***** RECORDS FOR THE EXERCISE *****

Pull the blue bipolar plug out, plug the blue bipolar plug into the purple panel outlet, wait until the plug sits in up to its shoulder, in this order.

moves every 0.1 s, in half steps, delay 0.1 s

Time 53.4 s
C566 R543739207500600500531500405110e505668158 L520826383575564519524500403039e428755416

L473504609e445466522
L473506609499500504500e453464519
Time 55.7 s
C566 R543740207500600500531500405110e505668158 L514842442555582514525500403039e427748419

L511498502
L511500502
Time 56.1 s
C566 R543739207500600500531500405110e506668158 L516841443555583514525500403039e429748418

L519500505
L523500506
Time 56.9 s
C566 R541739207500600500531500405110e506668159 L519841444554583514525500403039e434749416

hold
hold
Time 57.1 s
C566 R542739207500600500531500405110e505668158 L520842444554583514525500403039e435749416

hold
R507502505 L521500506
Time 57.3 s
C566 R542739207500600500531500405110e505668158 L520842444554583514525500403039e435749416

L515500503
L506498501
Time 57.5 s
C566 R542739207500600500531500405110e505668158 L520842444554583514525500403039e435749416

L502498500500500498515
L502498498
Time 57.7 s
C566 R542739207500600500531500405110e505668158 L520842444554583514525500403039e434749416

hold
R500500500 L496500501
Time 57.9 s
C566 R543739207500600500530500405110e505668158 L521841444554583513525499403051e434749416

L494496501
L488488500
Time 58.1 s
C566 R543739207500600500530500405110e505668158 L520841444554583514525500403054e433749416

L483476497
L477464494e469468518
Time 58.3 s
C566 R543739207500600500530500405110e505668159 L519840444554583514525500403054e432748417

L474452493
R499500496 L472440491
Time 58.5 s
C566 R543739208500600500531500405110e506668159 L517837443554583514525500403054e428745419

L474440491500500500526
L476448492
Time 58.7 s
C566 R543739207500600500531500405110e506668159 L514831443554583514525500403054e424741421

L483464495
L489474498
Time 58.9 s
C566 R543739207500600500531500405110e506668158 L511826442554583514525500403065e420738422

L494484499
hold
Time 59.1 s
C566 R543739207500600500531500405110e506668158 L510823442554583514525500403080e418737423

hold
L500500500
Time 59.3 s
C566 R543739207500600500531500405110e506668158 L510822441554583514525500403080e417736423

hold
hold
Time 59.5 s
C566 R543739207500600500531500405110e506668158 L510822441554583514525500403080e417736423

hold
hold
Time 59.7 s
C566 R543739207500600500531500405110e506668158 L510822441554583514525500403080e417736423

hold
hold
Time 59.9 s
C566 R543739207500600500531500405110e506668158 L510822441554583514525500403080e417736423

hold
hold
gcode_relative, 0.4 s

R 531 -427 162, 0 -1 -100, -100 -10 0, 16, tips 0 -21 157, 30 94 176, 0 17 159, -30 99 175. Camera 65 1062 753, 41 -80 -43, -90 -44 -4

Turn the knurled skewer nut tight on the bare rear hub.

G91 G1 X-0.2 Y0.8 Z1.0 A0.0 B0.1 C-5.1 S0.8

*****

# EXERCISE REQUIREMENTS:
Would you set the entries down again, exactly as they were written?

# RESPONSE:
Pull the blue bipolar plug out, plug the blue bipolar plug into the purple panel outlet, wait until the plug sits in up to its shoulder, in this order.

moves every 0.1 s, in half steps, delay 0.1 s

Time 53.4 s
C566 R543739207500600500531500405110e505668158 L520826383575564519524500403039e428755416

L473504609e445466522
L473506609499500504500e453464519
Time 55.7 s
C566 R543740207500600500531500405110e505668158 L514842442555582514525500403039e427748419

L511498502
L511500502
Time 56.1 s
C566 R543739207500600500531500405110e506668158 L516841443555583514525500403039e429748418

L519500505
L523500506
Time 56.9 s
C566 R541739207500600500531500405110e506668159 L519841444554583514525500403039e434749416

hold
hold
Time 57.1 s
C566 R542739207500600500531500405110e505668158 L520842444554583514525500403039e435749416

hold
R507502505 L521500506
Time 57.3 s
C566 R542739207500600500531500405110e505668158 L520842444554583514525500403039e435749416

L515500503
L506498501
Time 57.5 s
C566 R542739207500600500531500405110e505668158 L520842444554583514525500403039e435749416

L502498500500500498515
L502498498
Time 57.7 s
C566 R542739207500600500531500405110e505668158 L520842444554583514525500403039e434749416

hold
R500500500 L496500501
Time 57.9 s
C566 R543739207500600500530500405110e505668158 L521841444554583513525499403051e434749416

L494496501
L488488500
Time 58.1 s
C566 R543739207500600500530500405110e505668158 L520841444554583514525500403054e433749416

L483476497
L477464494e469468518
Time 58.3 s
C566 R543739207500600500530500405110e505668159 L519840444554583514525500403054e432748417

L474452493
R499500496 L472440491
Time 58.5 s
C566 R543739208500600500531500405110e506668159 L517837443554583514525500403054e428745419

L474440491500500500526
L476448492
Time 58.7 s
C566 R543739207500600500531500405110e506668159 L514831443554583514525500403054e424741421

L483464495
L489474498
Time 58.9 s
C566 R543739207500600500531500405110e506668158 L511826442554583514525500403065e420738422

L494484499
hold
Time 59.1 s
C566 R543739207500600500531500405110e506668158 L510823442554583514525500403080e418737423

hold
L500500500
Time 59.3 s
C566 R543739207500600500531500405110e506668158 L510822441554583514525500403080e417736423

hold
hold
Time 59.5 s
C566 R543739207500600500531500405110e506668158 L510822441554583514525500403080e417736423

hold
hold
Time 59.7 s
C566 R543739207500600500531500405110e506668158 L510822441554583514525500403080e417736423

hold
hold
Time 59.9 s
C566 R543739207500600500531500405110e506668158 L510822441554583514525500403080e417736423

hold
hold
gcode_relative, 0.4 s

R 531 -427 162, 0 -1 -100, -100 -10 0, 16, tips 0 -21 157, 30 94 176, 0 17 159, -30 99 175. Camera 65 1062 753, 41 -80 -43, -90 -44 -4

Turn the knurled skewer nut tight on the bare rear hub.

G91 G1 X-0.2 Y0.8 Z1.0 A0.0 B0.1 C-5.1 S0.8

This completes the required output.